Why, you may ask, has the entire world been conned into supporting EV mandates, subsidies, and even banning new sales of gasoline- and diesel-powered vehicles? How long before finding a gasoline station to refill your ICE vehicle becomes an adventure? And where are the tow trucks equipped with batteries big enough to recharge dead EVs?
Toyota spokesman Robert Wimmer, whose company is on record as stating that the world does not have enough electricity to electrify all vehicles. In a recent interview, Wimmer noted the huge obstacles to electrification, including “refueling infrastructure, battery availability, consumer acceptance, and affordability.”

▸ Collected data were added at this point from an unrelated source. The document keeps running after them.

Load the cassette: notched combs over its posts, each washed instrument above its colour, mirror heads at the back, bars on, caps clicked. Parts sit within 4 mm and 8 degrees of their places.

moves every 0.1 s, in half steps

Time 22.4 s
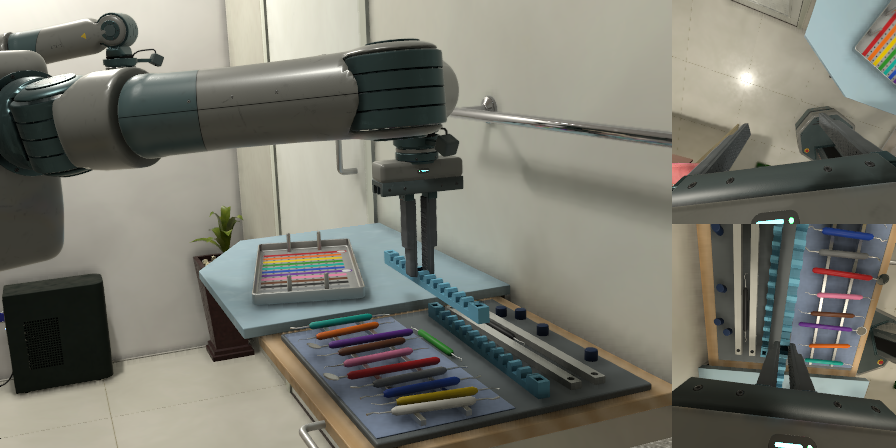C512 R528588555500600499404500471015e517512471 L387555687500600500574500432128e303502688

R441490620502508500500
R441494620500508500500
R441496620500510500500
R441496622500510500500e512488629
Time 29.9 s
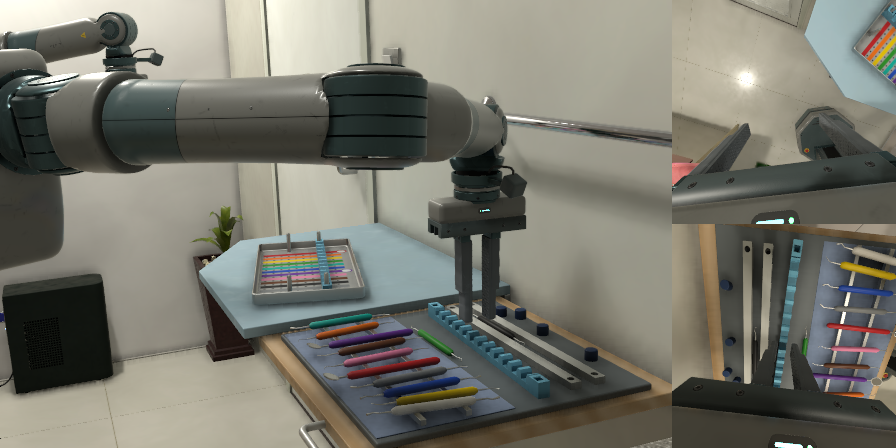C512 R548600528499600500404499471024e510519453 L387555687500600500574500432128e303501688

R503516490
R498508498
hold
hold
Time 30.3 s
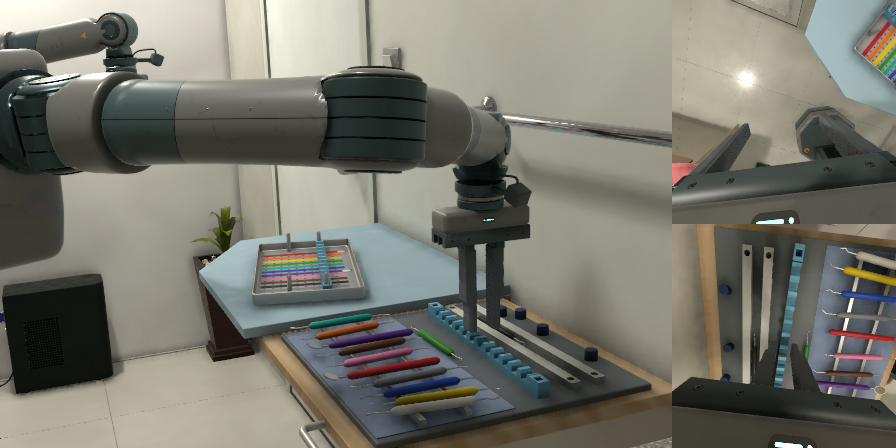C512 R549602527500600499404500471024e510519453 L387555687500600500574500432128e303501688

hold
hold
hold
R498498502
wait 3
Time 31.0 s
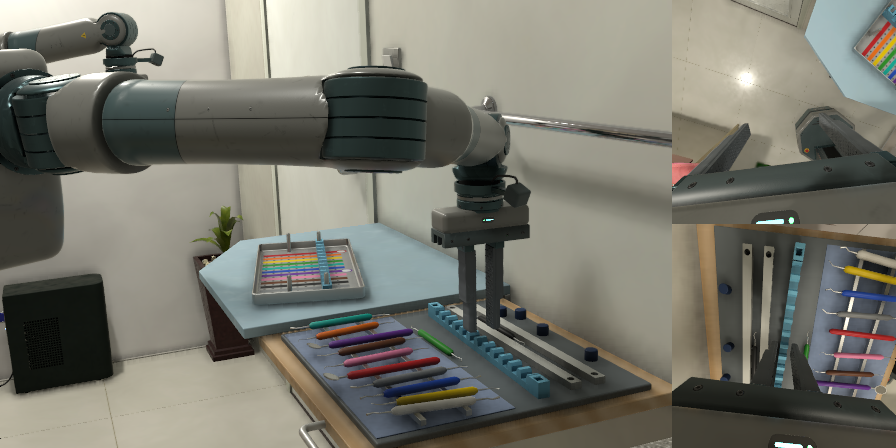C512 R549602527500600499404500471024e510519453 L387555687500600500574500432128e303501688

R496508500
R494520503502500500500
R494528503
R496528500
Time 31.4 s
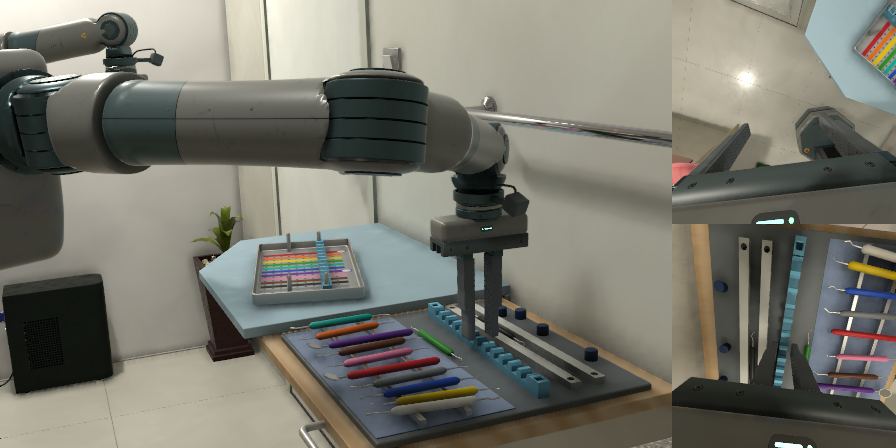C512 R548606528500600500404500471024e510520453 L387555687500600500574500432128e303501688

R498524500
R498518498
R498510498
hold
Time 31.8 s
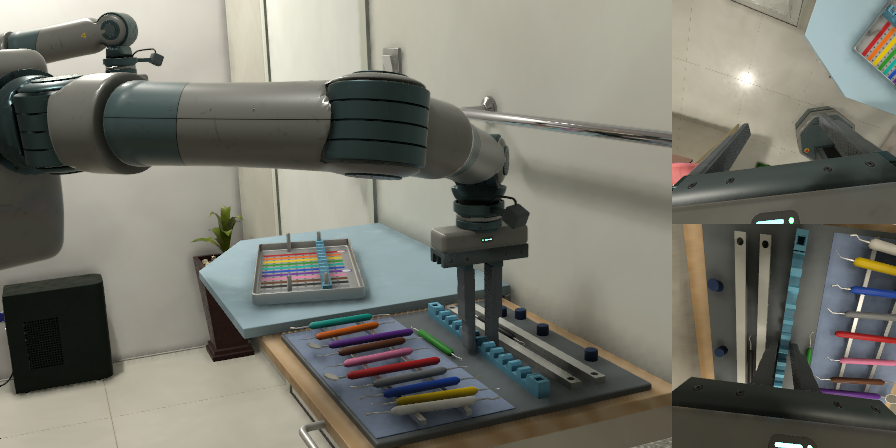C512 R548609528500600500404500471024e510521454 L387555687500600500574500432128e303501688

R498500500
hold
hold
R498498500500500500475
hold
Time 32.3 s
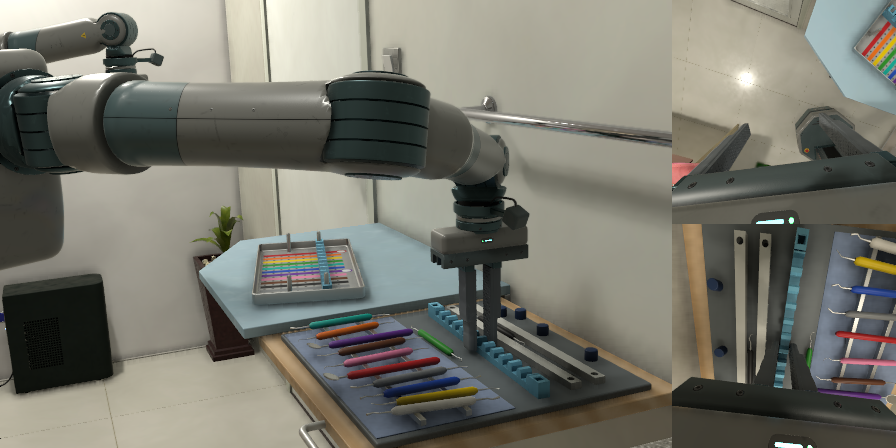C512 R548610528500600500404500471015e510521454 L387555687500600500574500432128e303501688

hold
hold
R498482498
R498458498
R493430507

There are many reasons, Wimmer stated, why only 2 percent of the world’s cars are electric today. For price, range, infrastructure, affordability, and other reasons, buyers continue to choose ICE over electric, and that’s even when electric engines are often subsidized with tax breaks to bring price tags down.
One thing is for sure. If EVs were a good deal for consumers, there would be no need for subsidies and mandates. Nobody was forced to switch to smart phones – and believe it or not many people still prefer flip phones. A smaller number still rely on land lines.
Americans today own over 280 million ICE vehicles – yet Biden is demanding that 3 million a year buy EVs to replace them. But Americans know that Biden’s energy plans will ensure rolling, if not longer term, electricity blackouts. And when there is no juice, EVs stay idle.
Higher costs, equal or higher emissions, huge payoffs to multinational corporations, tracking every mile you drive, fire risks, and ensuring gridlock. Lots of reasons for citizens to demand an end to EV subsidies of every kind. EVs surely have their place, but poor and middle-class Americans ought not be forced to subsidize these rich people’s virtue-signaling status symbols.